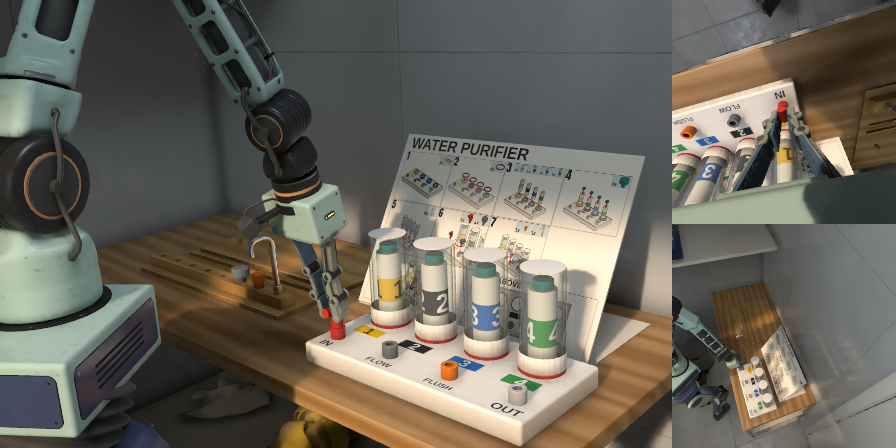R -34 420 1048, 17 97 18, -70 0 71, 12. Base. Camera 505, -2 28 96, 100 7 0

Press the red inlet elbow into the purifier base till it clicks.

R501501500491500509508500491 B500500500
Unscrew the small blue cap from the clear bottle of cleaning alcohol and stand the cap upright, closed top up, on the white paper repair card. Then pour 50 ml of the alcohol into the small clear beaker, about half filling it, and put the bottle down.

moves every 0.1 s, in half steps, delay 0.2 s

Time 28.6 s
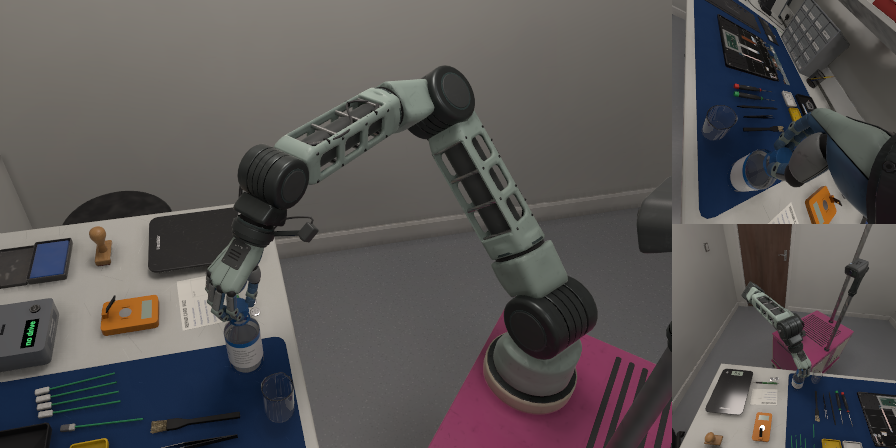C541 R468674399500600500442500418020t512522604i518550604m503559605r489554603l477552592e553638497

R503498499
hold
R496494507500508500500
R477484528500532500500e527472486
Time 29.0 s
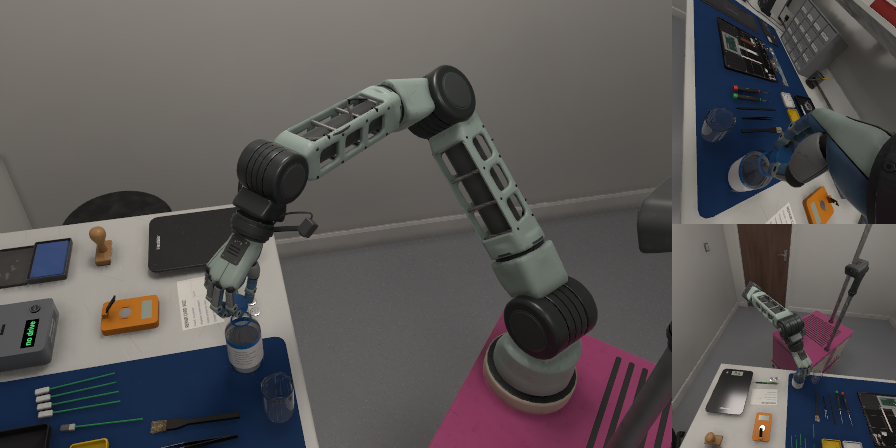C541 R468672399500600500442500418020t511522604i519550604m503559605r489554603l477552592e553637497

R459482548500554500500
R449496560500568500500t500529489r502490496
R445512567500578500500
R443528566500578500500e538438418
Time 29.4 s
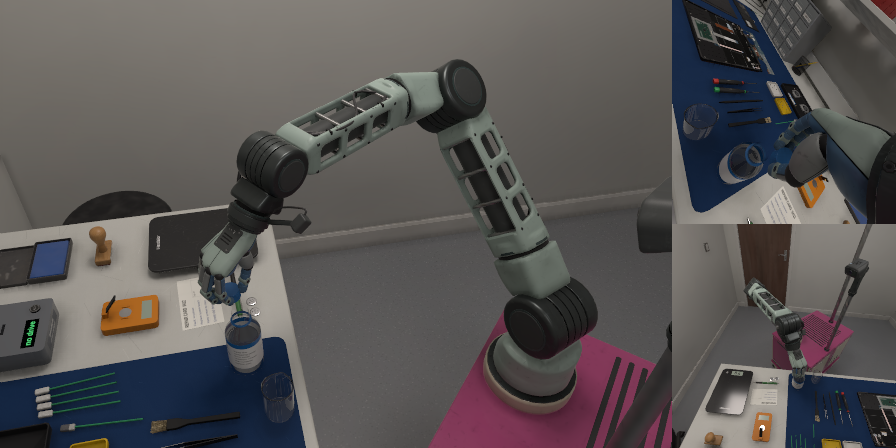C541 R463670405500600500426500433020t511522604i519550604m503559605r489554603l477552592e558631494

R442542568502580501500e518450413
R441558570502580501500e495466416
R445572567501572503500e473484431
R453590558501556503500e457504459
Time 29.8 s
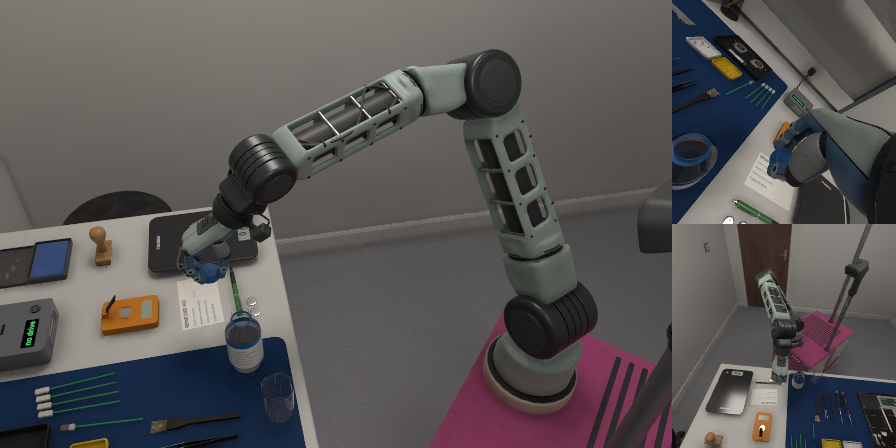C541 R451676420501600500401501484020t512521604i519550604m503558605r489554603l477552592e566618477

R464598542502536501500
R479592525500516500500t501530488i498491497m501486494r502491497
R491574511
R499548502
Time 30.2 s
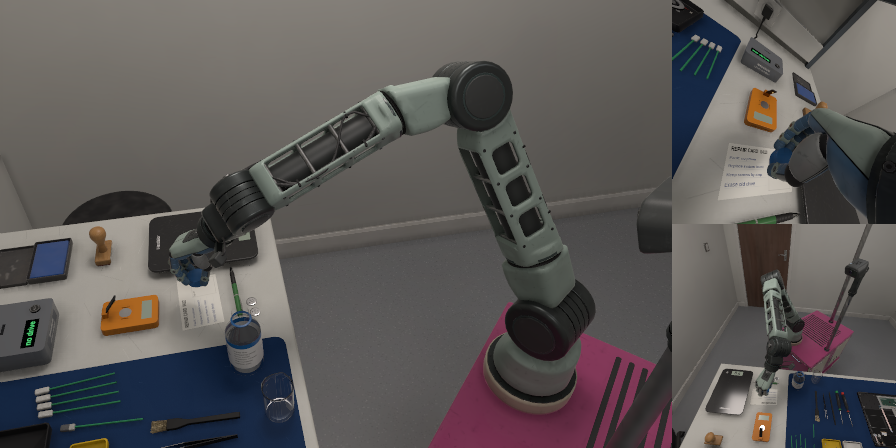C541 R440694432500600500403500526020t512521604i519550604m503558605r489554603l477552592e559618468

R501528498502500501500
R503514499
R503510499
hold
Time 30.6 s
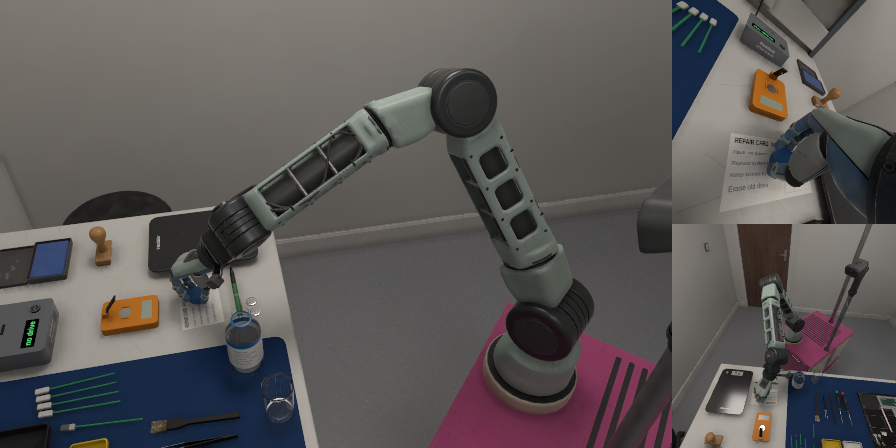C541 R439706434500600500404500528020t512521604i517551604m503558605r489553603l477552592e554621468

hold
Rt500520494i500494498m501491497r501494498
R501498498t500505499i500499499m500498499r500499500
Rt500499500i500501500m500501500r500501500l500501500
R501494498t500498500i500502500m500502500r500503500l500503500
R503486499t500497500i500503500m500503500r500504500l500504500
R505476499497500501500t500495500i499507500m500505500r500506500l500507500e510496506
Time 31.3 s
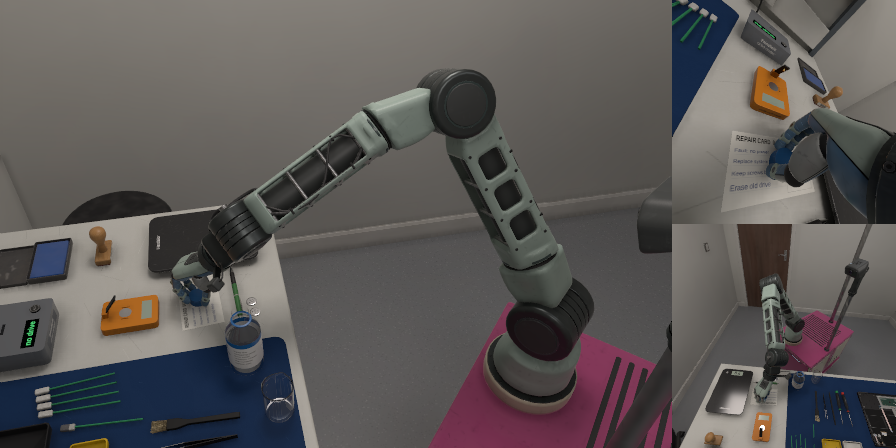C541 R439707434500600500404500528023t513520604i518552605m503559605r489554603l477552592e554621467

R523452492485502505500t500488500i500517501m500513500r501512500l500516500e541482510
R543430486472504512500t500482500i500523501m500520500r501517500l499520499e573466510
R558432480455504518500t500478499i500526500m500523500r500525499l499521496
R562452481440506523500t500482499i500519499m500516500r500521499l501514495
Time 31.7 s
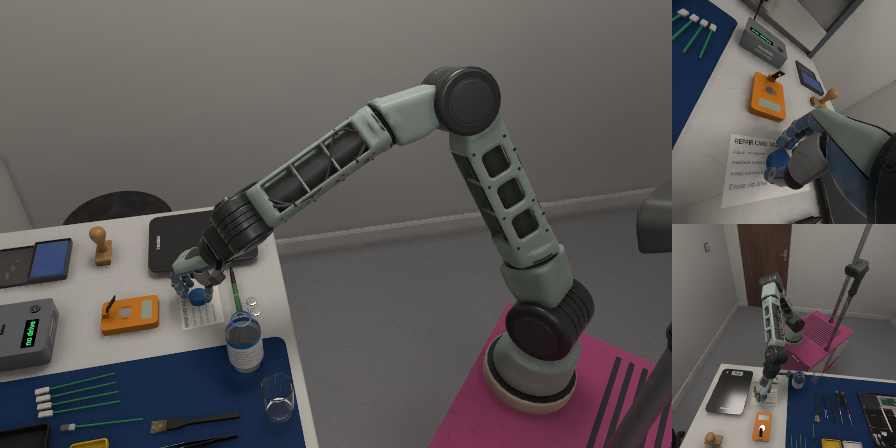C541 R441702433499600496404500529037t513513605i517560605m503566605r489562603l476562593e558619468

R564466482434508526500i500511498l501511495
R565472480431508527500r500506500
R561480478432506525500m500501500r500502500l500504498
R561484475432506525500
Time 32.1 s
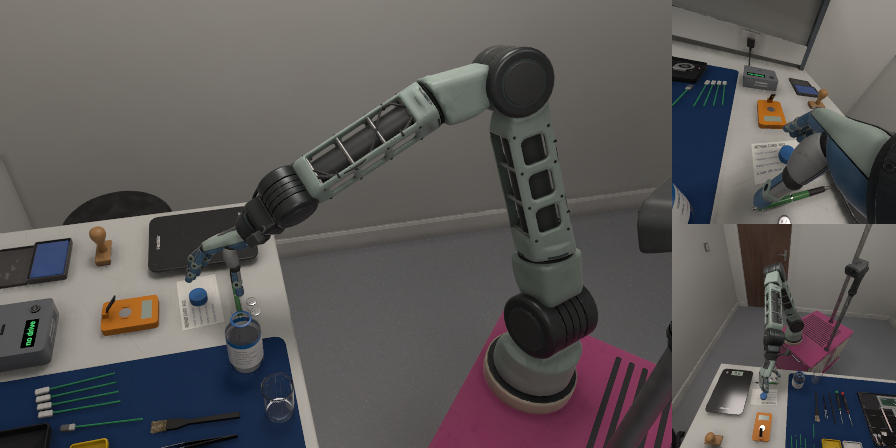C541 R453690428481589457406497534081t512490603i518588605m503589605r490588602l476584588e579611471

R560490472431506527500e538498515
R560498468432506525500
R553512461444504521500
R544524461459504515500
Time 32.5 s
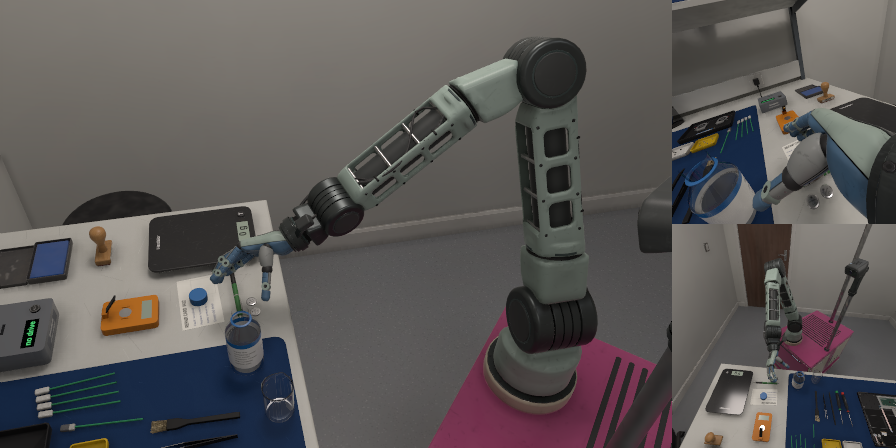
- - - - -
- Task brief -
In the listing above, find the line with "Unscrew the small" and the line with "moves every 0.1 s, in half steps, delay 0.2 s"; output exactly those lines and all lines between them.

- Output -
Unscrew the small blue cap from the clear bottle of cleaning alcohol and stand the cap upright, closed top up, on the white paper repair card. Then pour 50 ml of the alcohol into the small clear beaker, about half filling it, and put the bottle down.

moves every 0.1 s, in half steps, delay 0.2 s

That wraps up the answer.